The performance of your Cloud Pak for Data clusters is highly correlated to the performance of your storage cluster. Hence by monitoring the volume usage for various services and performing periodic maintenance, service failures can be avoided.  

Cloud Pak for data supports various types of storage providers or vendors, as listed in the following link - https://www.ibm.com/docs/en/cloud-paks/cp-data/4.8.x?topic=requirements-storage. The most popular type of persistent storage used in OpenShift clusters is OpenShift Data Foundation or ODF storage. In this article we will discuss the built in monitoring capabilities of ODF storage cluster and how it can be effectively utilised to perform preventive maintenance of Cloud Pak for data clusters. 

OpenShift Data Foundation

Red Hat OpenShift Data Foundation is a highly integrated collection of cloud storage and data services for Red Hat OpenShift Container Platform. It is available as a package in the Red Hat OpenShift Platform Operator Hub, which facilitates simple deployment and management.

As part of the ODF Storage cluster installation process several Prometheus Rules are configured within the openshift-storage namespace. These alerts monitor different aspects of the storage cluster, For example, noobaa-prometheus-rules monitors various Object Bucket Claims defined within the cluster.

Configuring Alert Notifications 

An important aspect of preventive maintenance is choosing and configuring proper alert notification channels, timely alert notifications is the key to avoiding the application failures. OpenShift Alert Manager supports following receiver types – Slack, Pagerduty, email and Webhook.
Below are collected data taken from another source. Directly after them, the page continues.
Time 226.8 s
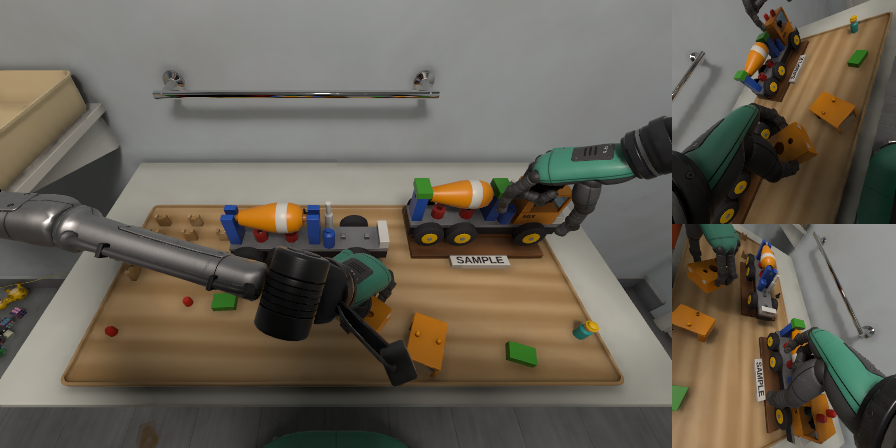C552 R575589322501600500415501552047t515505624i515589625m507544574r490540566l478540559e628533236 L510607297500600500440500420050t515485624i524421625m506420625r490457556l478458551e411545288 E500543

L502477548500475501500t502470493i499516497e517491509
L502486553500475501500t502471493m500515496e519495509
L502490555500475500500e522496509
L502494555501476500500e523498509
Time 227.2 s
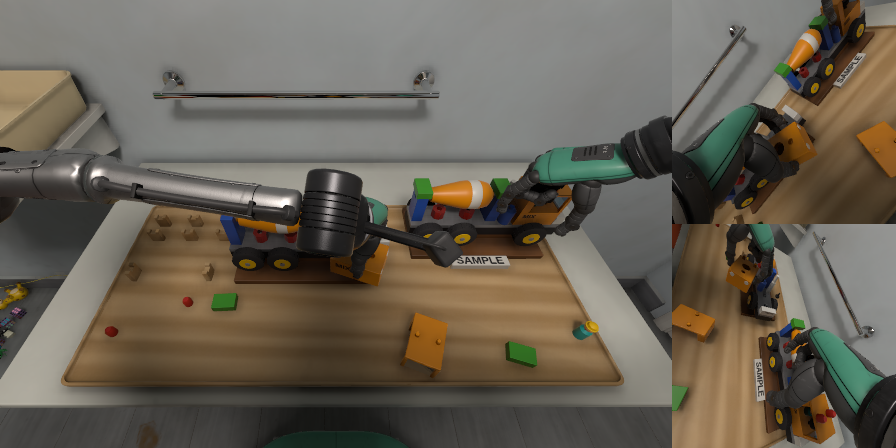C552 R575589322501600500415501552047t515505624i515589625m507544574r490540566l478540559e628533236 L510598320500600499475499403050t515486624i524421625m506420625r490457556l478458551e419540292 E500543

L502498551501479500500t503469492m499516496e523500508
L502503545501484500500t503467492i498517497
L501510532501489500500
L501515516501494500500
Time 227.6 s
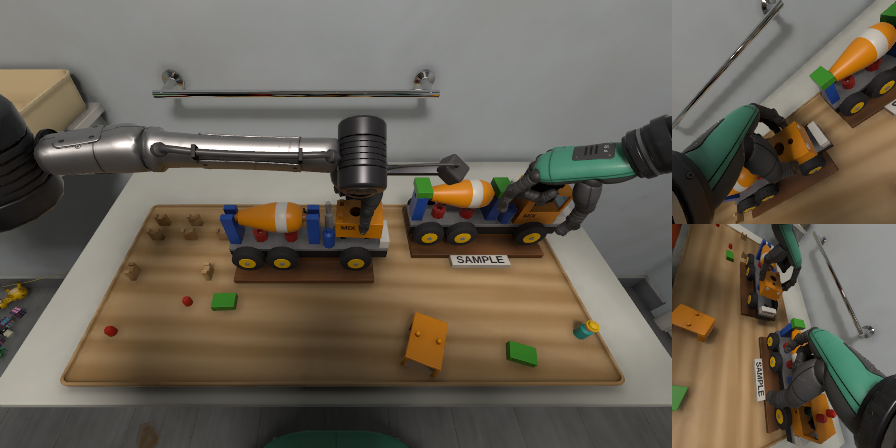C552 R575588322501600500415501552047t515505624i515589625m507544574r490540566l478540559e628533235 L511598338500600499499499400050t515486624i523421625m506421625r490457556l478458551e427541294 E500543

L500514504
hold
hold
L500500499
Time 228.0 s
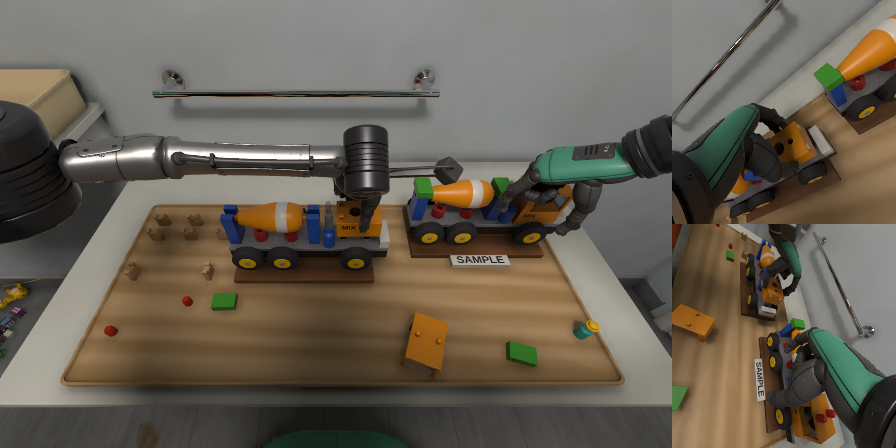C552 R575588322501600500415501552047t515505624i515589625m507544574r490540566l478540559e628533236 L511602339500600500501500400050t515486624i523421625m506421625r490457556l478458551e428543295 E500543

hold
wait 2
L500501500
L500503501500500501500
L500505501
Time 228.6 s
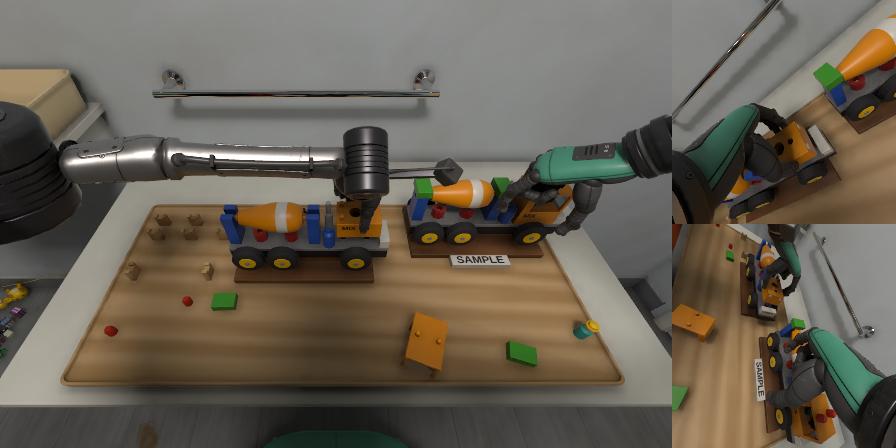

In this article we’ll integrate OpenShift alert manger with Slack, Slack makes it easier to configure multiple notification channels, this allows us to classify alert based on severity, namespace or object type, for example, critical alerts can be published to a critical slack channel and similarly individual channels can be created for warning, info, storage .

            The Slack Integration with Openshift monitoring can be configured by referencing the following article- https://www.redhat.com/en/blog/how-to-integrate-openshift-namespace-monitoring-and-slack . However, for our article we will be using the following Alert manager configuration instead of the example provided in the above article.

We will configure two different slack receivers for different alert types i.e PersistentVolumeUsageCritical and PersistentVolumeUsageNearFull.

                                   Figure 1. PersistentVolumeUsageCritical alert receiver

Figure 1 shows the Receiver configuration for PersistentVolumeUsageCritical alert, this alert is raised whenever the persistent volume usage exceeds 85% of the total volume space, we have configured additional selector for namespace to filter out alerts from other namespaces.

Figure 2. PersistentVolumeUsageNearFull alert receiver

Figure 2 shows the Receiver configuration for PersistentVolumeUsageNearFull alert, this alert is raised whenever the persistent volume usage exceeds 75% of the total volume space, we have configured additional selector for namespace to filter out alerts from other namespaces.

Finally, we’ll simulate the alerts by increasing the disk usage for a specific persistent volume, once the disk usage exceeds 75% and 85% of the total volume size, a warning and critical alert notifications are sent to our slack receiver as shown following, the name of the volume is included within the alert which is c-db2oltp-1707302671446474-share 

Conclusion

We have successfully enabled Alert Notifications for monitoring the CPD volumes, we created an alert receiver for specific alert types which allows administrators to focus on important issues and act proactively to avoid service failures.